Alchimista della parola quanto Venezia lo è dei suoi splendori, Stelio Éffrena si muove entro la città – seducente, misteriosa, sottilmente inquieta – insieme a una donna, l’attrice Foscarina, sua musa, soprannominata Perdita. L’alternanza, variamente compenetrata, di scintille e addensamenti ombrosi che permea Venezia si rispecchia e scinde nel temperamento della coppia. Stelio, infatti, arde per la febbre della creazione artistica, Foscarina (il cui nome già suggerisce l’oscurità che la donna racchiude entro di sé) brucia invece, per il timore di essere abbandonata, di desiderio e frustrazione. Il suo fuoco non irradia scintille né affina, bensì consuma e logora, prossimo a farsi cenere.
E in questa cornice, vibrante e tesa fra acque e cieli che ardono, mentre Venezia si abbandona all’autunno, alcune parentesi descrittive – brevi, ma intense: respiri dell’anima in cerca di pace – vengono dedicate ai Colli Euganei.

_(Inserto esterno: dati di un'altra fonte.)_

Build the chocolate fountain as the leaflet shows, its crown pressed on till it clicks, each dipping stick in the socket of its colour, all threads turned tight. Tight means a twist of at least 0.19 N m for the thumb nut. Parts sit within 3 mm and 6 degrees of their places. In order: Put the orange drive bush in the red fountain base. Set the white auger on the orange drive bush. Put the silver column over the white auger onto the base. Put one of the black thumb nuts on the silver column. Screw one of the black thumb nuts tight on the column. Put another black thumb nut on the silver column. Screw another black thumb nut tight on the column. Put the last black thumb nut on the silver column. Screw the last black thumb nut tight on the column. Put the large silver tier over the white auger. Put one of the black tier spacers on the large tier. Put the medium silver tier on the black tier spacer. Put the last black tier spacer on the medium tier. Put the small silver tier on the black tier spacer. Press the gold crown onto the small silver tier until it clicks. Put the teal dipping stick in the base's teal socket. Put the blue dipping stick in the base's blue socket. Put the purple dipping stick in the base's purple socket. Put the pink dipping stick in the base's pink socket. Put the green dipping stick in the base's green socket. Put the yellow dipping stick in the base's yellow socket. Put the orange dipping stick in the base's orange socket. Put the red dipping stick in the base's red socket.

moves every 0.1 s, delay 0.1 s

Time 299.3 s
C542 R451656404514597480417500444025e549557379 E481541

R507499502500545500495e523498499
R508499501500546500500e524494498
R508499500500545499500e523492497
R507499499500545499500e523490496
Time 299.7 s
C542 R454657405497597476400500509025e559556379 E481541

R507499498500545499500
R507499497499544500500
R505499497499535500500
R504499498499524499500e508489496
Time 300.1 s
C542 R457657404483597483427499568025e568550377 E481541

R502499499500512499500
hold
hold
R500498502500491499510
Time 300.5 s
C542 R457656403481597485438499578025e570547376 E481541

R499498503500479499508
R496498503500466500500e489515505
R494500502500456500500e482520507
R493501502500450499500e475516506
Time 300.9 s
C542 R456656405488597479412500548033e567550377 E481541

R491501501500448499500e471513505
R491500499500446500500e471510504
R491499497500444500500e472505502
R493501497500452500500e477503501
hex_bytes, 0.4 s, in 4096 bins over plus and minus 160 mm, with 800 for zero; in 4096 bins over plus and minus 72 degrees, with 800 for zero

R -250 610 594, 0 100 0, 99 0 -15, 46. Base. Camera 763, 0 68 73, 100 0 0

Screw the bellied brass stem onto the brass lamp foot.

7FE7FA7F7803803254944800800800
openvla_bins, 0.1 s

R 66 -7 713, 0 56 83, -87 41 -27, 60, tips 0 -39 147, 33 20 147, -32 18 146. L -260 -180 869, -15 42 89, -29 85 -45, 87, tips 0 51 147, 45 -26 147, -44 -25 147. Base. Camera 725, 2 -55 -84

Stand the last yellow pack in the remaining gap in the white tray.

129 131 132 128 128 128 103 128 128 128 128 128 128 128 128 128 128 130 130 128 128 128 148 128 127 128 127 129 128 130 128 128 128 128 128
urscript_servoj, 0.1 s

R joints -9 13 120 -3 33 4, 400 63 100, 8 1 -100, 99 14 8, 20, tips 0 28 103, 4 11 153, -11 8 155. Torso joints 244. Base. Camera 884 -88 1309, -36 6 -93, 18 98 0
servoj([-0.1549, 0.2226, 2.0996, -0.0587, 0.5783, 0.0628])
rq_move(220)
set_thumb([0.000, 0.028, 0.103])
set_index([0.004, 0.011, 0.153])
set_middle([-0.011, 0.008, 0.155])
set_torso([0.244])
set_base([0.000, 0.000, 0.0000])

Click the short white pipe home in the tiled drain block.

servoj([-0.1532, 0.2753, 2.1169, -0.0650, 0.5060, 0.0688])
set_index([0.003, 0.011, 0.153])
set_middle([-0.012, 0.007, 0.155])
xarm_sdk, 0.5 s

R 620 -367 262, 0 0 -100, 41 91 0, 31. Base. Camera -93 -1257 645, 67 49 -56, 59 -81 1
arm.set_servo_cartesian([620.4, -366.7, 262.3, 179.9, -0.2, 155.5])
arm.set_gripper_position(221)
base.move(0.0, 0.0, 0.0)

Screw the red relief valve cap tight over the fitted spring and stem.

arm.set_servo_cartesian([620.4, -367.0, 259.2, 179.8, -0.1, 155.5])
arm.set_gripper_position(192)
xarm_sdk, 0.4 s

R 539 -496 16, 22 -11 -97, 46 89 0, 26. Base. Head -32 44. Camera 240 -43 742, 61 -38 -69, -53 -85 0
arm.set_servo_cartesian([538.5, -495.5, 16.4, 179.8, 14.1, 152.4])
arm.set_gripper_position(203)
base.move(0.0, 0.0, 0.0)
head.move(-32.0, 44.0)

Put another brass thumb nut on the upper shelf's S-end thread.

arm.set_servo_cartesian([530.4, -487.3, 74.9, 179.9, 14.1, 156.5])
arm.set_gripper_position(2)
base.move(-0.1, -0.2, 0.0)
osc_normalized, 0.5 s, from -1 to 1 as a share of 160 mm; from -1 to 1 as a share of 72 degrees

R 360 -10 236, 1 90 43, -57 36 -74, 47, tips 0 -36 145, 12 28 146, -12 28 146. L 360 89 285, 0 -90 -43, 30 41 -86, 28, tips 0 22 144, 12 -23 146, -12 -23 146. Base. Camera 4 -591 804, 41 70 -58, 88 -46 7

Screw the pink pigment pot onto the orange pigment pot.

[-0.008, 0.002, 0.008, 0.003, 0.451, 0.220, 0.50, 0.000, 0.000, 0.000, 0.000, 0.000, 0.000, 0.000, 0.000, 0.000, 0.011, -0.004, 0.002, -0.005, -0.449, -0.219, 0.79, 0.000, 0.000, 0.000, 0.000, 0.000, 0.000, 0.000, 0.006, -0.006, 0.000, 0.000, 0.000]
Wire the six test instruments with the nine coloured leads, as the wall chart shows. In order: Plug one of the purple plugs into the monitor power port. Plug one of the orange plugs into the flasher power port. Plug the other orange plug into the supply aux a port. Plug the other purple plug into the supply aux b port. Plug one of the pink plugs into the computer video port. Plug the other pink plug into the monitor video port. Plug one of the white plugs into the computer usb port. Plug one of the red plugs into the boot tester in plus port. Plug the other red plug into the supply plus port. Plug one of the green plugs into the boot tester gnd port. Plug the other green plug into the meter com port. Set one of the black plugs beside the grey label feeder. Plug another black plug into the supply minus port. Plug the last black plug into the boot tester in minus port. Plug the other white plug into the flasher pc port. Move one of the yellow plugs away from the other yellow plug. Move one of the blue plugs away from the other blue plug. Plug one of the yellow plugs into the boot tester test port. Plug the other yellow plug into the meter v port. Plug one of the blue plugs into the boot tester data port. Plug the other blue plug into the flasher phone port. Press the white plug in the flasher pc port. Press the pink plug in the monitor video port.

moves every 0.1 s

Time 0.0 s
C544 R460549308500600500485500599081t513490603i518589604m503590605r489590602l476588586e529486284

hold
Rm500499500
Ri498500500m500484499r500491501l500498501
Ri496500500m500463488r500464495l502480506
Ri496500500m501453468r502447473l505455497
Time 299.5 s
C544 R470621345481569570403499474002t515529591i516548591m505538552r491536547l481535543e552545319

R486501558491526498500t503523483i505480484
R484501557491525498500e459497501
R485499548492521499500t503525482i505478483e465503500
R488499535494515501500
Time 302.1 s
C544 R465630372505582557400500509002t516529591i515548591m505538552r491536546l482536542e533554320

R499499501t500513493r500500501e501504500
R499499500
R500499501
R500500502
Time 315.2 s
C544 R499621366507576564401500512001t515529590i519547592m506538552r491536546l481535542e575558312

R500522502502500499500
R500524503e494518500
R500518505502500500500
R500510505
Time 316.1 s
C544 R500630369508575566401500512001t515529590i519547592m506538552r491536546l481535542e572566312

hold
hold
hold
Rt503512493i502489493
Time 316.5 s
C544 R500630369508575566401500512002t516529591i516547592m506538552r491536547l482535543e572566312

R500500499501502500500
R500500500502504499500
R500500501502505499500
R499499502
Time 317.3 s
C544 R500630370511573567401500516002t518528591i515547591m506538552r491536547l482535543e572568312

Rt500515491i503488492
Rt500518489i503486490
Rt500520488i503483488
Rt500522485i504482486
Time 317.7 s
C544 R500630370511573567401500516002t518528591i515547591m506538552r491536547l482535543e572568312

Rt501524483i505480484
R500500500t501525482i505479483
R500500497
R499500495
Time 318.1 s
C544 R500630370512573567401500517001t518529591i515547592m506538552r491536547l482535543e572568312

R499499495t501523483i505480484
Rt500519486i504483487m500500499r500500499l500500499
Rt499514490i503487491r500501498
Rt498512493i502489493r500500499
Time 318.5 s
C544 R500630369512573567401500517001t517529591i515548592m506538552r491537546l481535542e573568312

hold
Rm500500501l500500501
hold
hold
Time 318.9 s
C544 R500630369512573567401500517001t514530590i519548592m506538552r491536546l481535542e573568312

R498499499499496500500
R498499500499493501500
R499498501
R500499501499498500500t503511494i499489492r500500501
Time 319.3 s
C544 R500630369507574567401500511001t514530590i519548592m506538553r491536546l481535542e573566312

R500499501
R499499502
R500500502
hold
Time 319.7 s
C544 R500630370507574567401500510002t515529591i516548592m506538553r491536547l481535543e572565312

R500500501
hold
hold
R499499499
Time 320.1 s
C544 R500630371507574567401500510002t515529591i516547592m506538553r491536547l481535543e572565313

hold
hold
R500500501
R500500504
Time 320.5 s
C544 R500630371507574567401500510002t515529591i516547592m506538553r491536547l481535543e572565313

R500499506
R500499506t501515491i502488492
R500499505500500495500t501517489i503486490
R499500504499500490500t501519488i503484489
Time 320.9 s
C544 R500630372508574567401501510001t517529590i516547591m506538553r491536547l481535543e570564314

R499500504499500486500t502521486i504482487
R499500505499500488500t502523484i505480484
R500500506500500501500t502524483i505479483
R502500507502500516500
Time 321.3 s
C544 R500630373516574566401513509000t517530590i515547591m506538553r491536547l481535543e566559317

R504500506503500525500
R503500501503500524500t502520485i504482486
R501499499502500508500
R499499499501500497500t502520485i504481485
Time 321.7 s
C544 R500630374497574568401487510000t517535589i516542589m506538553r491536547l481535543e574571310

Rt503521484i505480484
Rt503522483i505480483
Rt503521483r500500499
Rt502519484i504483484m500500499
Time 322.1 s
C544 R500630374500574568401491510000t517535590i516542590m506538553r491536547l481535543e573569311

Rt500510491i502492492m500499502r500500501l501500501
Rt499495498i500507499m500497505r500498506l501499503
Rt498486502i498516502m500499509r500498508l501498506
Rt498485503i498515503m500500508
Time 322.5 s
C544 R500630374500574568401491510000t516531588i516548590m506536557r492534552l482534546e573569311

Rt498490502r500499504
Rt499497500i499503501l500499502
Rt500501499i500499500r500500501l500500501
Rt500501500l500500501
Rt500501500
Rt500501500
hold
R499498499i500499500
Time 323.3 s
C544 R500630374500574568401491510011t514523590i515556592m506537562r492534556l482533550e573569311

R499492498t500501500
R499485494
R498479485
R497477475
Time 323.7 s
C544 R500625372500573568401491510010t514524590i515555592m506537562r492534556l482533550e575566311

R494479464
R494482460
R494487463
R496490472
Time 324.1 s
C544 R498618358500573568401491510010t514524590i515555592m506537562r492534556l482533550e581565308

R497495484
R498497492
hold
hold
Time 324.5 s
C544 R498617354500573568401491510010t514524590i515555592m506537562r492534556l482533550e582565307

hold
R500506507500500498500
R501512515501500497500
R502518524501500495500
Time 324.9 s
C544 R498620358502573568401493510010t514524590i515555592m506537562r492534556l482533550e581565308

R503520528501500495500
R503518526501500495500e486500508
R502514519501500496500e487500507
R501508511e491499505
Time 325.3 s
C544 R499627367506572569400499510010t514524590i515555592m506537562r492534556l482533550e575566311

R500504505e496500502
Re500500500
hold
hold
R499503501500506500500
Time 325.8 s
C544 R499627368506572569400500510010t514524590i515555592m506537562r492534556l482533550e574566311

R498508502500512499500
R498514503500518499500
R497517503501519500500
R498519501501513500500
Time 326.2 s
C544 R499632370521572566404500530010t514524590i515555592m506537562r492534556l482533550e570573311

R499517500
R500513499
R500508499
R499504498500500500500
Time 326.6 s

Foto Arthur Cross - Colli Euganei

Le linee ondulate del loro profilo non sono meno importanti perché lontane; anch’essi, come Venezia, si metamorfosano… ma la loro è, sempre, una metamorfosi di delicatezza e levità. Sono, in primo luogo, le ali di giganteschi e silenti uccelli placidi nel sonno:

Vide […] i cieli lontanissimi, gli alberi, le cupole, le torri, la laguna estrema su cui s’inclinava la faccia del crepuscolo, i Colli Euganei ceruli e quieti come le ali ripiegate della terra nel riposo della sera 1.

Sono poi, nella fantasticheria di Stelio che vagheggia un pellegrinaggio da compiere insieme a Foscarina presso l’ultima dimora di Petrarca, ancor più alati che le ali stesse: divengono velature d’aria, petali di pesco nel vento, rosate conchiglie memori di un’origine marina: non appartengono, dunque, veramente alla terra (così come alla terra sola, del resto, non appartiene la poesia):

“Guardate laggiù i Colli Euganei, Foscarina. Se il vento si leva, andranno vagando per l’aria come veli, ci passeranno sul capo. Non li ho mai veduti così trasparenti… Un giorno vorrei andare con voi ad Arquà. I villaggi sono rosei laggiù come le conchiglie che si trovano nella terra a miriadi. Quando arriveremo, le prime gocce d’una pioggerella improvvisa toglieranno qualche petalo ai fiori dei peschi. Ci fermeremo sotto un arco del Palladio, per non bagnarci. Poi cercheremo la fontana del Petrarca, senza domandare a nessuno la via. […] Volete che andiamo, un giorno di primavera, ad Arquà?” 2

"Evoluzioni" Lara Breda - Colli Euganei

Sono, per Foscarina, la gentilezza del mondo:

Ella ripensò i Colli Euganei, i villaggi rosei come le conchiglie fossili, le prime gocce della pioggia su le foglie nuove, la fontana del Petrarca, tutte le gentili cose.
– La vita ancóra potrebbe essere dolce! – sospirò, con una voce che fu il miracolo della speranza in punto di rinascere 3.

Creature forti, ma quiete nel riposo che calma la febbre interiore di chi le contempli, i Colli Euganei sono soffi di primavera, petali del sentimento e della poesia, ricordo di un amore antico e promessa di un altro amore. Nel sogno di Foscarina, semplicemente (semplicemente?) sono questo: soavità possibile di una vita nuova.

1 Gabriele d’Annunzio, Il Fuoco, a cura di Niva Lorenzini, Milano, Mondadori, 1996, p. 137. La medesima immagine, che trasfigura i Colli Euganei nelle grandi ali reclini della terra assopita, compare verso la conclusione del romanzo, formulata con identiche parole (il soggetto del verbo reggente, “vedere”, risulta però plurale). Cfr. ivi, p. 321.
2 Ivi, pp. 210-211.
3 Ivi, p. 222; sulla rinascente dolcezza dell’esistere, cfr. anche ivi, p. 225.